Os ministros do Planejamento, Miriam Belchior, do Desenvolvimento Social, Tereza Campelo, da Educacão, Henrique Paim, durante coletiva sobre os dados do Pnad, divulgada pelo IBGE(Fabio Rodrigues Pozzebom /Agência Brasil)

Os ministros do Planejamento, Miriam Belchior, do Desenvolvimento Social, Tereza Campelo, da Educacão, Henrique Paim, durante coletiva sobre a correção dos dados da PnadFabio Rodrigues Pozzebom /Agência Brasil

 

A ministra do Planejamento, Miriam Belchior, disse hoje (20) que o governo irá esperar a conclusão do trabalho da comissão de sindicância, que irá apurar o erro do Instituto Brasileiro de Geografia e Estatística (IBGE) na Pesquisa Nacional por Amostra de Domicílios (Pnad) 2013, para tomar providências sobre possíveis afastamentos de responsáveis do órgão.

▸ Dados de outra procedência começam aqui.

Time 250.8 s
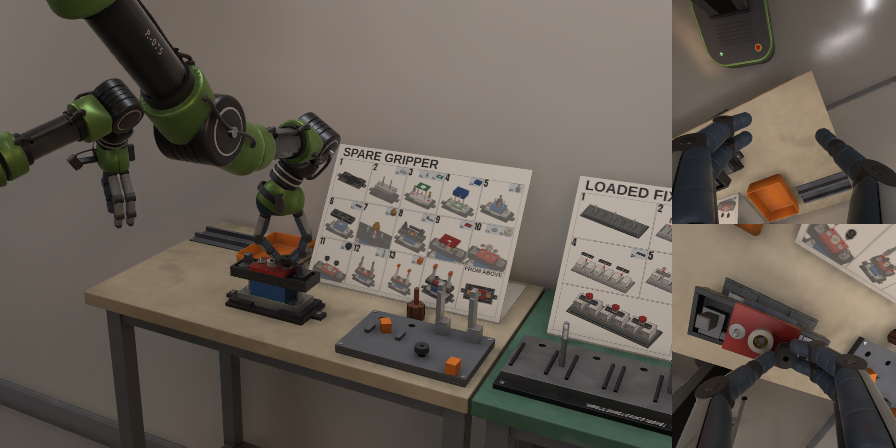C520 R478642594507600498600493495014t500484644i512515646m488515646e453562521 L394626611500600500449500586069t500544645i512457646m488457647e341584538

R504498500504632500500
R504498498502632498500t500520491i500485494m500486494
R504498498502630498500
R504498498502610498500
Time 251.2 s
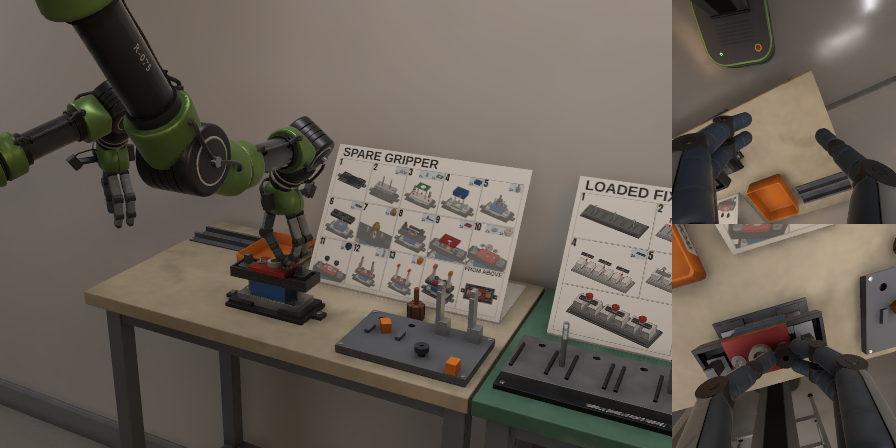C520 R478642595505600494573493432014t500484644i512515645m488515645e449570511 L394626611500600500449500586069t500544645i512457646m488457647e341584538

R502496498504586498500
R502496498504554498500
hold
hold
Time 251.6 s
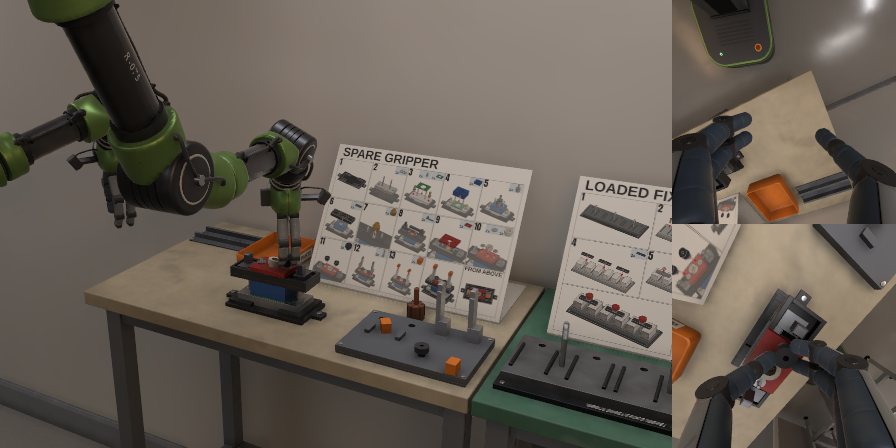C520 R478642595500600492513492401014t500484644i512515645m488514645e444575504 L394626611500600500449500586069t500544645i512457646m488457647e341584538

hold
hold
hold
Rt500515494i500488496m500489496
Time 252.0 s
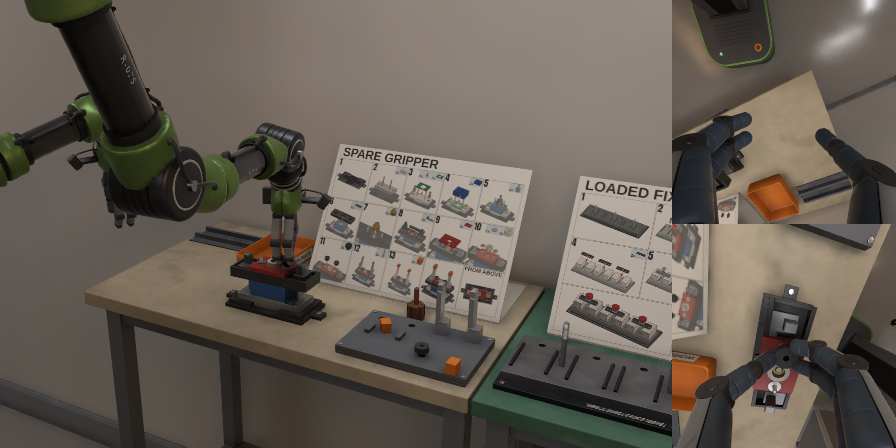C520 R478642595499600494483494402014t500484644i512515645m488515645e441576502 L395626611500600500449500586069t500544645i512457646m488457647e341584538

A comissão terá 30 dias para analisar os fatos e a responsabilidade funcional e será formada por integrantes da Casa Civil, dos ministérios do Planejamento e da Justiça e da Controladoria-Geral da União (CGU).

Segundo a ministra, o governo “ficou chocado com o erro”, considerado gravíssimo. Além da comissão de sindicância, um grupo de especialistas independentes irá avaliar a consistência da Pnad de 2013, para ver se há algum outro problema no estudo. Os nomes devem ser divulgados na próxima terça-feira (23).